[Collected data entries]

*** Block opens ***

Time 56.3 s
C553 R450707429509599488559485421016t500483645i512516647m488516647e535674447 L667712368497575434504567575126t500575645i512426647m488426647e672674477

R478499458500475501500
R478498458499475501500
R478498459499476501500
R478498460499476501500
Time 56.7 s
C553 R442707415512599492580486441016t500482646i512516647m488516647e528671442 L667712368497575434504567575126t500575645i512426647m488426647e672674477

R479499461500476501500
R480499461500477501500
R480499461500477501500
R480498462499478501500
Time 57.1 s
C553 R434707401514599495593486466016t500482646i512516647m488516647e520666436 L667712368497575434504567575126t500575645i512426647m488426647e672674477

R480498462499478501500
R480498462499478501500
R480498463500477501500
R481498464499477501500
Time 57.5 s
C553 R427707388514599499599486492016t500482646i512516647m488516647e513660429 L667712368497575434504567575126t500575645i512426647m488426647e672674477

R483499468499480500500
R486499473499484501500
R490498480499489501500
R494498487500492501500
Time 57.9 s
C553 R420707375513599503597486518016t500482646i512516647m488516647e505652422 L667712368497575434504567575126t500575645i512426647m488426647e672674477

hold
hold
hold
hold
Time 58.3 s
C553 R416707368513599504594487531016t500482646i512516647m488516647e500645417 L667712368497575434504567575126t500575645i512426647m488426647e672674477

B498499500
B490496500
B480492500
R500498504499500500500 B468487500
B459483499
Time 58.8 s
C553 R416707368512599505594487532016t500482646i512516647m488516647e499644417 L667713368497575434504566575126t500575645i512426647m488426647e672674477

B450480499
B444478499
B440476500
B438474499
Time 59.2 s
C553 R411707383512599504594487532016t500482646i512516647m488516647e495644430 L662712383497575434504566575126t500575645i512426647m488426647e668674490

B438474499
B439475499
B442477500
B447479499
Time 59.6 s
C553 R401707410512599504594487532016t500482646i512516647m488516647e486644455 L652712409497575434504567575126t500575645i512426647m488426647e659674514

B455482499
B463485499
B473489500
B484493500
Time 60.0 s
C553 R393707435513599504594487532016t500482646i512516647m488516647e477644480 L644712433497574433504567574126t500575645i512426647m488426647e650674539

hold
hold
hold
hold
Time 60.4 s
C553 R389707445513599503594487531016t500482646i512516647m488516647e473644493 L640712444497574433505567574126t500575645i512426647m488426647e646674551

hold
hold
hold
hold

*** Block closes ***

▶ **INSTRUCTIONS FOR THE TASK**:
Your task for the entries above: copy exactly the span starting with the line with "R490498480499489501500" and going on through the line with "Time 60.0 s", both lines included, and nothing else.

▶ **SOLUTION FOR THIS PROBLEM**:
R490498480499489501500
R494498487500492501500
Time 57.9 s
C553 R420707375513599503597486518016t500482646i512516647m488516647e505652422 L667712368497575434504567575126t500575645i512426647m488426647e672674477

hold
hold
hold
hold
Time 58.3 s
C553 R416707368513599504594487531016t500482646i512516647m488516647e500645417 L667712368497575434504567575126t500575645i512426647m488426647e672674477

B498499500
B490496500
B480492500
R500498504499500500500 B468487500
B459483499
Time 58.8 s
C553 R416707368512599505594487532016t500482646i512516647m488516647e499644417 L667713368497575434504566575126t500575645i512426647m488426647e672674477

B450480499
B444478499
B440476500
B438474499
Time 59.2 s
C553 R411707383512599504594487532016t500482646i512516647m488516647e495644430 L662712383497575434504566575126t500575645i512426647m488426647e668674490

B438474499
B439475499
B442477500
B447479499
Time 59.6 s
C553 R401707410512599504594487532016t500482646i512516647m488516647e486644455 L652712409497575434504567575126t500575645i512426647m488426647e659674514

B455482499
B463485499
B473489500
B484493500
Time 60.0 s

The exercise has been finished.